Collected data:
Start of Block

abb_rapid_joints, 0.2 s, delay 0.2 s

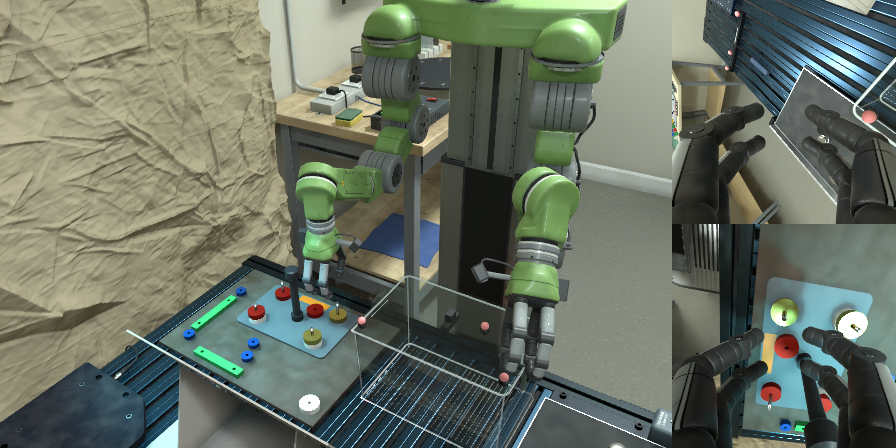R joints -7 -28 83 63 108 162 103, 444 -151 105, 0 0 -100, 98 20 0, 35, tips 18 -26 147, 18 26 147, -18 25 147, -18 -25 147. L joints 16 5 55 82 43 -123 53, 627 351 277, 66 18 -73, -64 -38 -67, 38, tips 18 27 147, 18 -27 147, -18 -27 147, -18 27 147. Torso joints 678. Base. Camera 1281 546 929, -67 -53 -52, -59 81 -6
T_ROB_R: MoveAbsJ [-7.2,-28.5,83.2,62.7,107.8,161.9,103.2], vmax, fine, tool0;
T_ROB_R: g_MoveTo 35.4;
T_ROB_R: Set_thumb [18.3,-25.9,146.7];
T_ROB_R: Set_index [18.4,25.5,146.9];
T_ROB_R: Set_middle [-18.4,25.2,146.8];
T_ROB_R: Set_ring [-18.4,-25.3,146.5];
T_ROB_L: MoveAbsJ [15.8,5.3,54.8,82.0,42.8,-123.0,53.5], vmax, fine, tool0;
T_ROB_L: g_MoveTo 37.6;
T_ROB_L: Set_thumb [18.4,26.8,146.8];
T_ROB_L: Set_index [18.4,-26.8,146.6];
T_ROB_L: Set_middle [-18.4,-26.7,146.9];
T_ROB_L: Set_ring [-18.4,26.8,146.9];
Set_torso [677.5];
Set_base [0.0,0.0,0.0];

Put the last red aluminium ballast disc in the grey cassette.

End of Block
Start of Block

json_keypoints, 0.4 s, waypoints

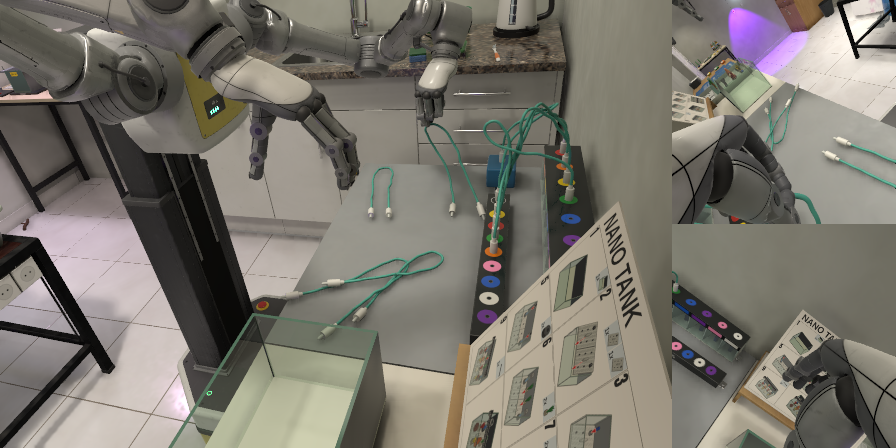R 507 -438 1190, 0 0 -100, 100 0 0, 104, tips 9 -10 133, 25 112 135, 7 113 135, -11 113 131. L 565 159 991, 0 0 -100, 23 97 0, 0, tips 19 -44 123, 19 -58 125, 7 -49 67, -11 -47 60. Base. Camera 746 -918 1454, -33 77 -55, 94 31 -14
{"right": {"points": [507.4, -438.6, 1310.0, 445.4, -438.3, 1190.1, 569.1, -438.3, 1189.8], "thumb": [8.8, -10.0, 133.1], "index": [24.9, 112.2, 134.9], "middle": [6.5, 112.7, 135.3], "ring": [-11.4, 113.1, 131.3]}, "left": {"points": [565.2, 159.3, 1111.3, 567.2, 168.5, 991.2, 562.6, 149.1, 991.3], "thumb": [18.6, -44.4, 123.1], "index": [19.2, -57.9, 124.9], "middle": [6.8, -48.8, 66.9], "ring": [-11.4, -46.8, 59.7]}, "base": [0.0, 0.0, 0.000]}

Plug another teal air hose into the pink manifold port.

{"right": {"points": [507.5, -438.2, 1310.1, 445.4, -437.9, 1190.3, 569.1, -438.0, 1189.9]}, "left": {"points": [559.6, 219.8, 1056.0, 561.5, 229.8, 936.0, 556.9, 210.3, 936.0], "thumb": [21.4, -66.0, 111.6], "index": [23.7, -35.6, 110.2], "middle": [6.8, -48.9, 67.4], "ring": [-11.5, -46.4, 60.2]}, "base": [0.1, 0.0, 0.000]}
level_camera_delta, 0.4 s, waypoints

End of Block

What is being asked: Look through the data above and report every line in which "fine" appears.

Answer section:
T_ROB_R: MoveAbsJ [-7.2,-28.5,83.2,62.7,107.8,161.9,103.2], vmax, fine, tool0;
T_ROB_L: MoveAbsJ [15.8,5.3,54.8,82.0,42.8,-123.0,53.5], vmax, fine, tool0;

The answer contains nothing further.